As we start the 2023 year its apparent that something magical is happening. A magician is trained to take your eyes elsewhere while the trick happens. You get immersed in the trick and forget about the things that are happening all around you. A teacher in Greendale, Wisconsin was fired for putting his hands on a high school kid. What happened? The math teacher was facing the blackboard and this kid pushes him into the board from behind. The teacher turns to face and stop the kid from further attack. He’s fired for touching this piece of crap. You cannot touch a student, period. Let’s call this little future criminal Todd. Todd needed to get expelled as well as the shit kicked out of him from his dad. Oh, I forgot, dad is in rehab and his live-in girlfriend hates this kid. The kid’s mom is now a lesbian whose current butch looking wife with the mohawk is not interested in kids. Todd wonders if he should be a girl. He keeps hearing about it everywhere he goes. The school system spends a lot of time making sure that this is what you learn at school now. Todd can’t write at all although he’s good at getting angry and acting out.

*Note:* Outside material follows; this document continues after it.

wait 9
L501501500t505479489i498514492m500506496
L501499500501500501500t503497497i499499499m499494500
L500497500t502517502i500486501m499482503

As the magician completes the trick by making the teacher disappear, we now dismiss what actually is happening because all we can see is the trick. This is the way that all the administrators protect their jobs. Never ever ever blame the kid or his parents or parent or foster mother or sister or live in transient dad or mom. There are several tricks that are taking our eyes off the ball. Let’s spend every waking minute recreating rules about where kids go to the bathroom, litter boxes in the bathrooms for the fury’s, pronouns, LGBTQ rights, sexual orientation, and all other forms of diversion. We all take the bait and the schools process failing children right out to the adult public. This way we can assure that it will become impossible to hire teachers because nobody in their right mind will put up with this shit. You liberals out there who believe in this agenda will be the ones who suffer the effects of your non- stop train ride off the cliff. The conservatives (also known as racists) who fight in vain to keep sanity in our schools and country are older and will not get to see all the benefits of your nonsense years from now. As my friend Don told me, “You made your bed, now lay in it.”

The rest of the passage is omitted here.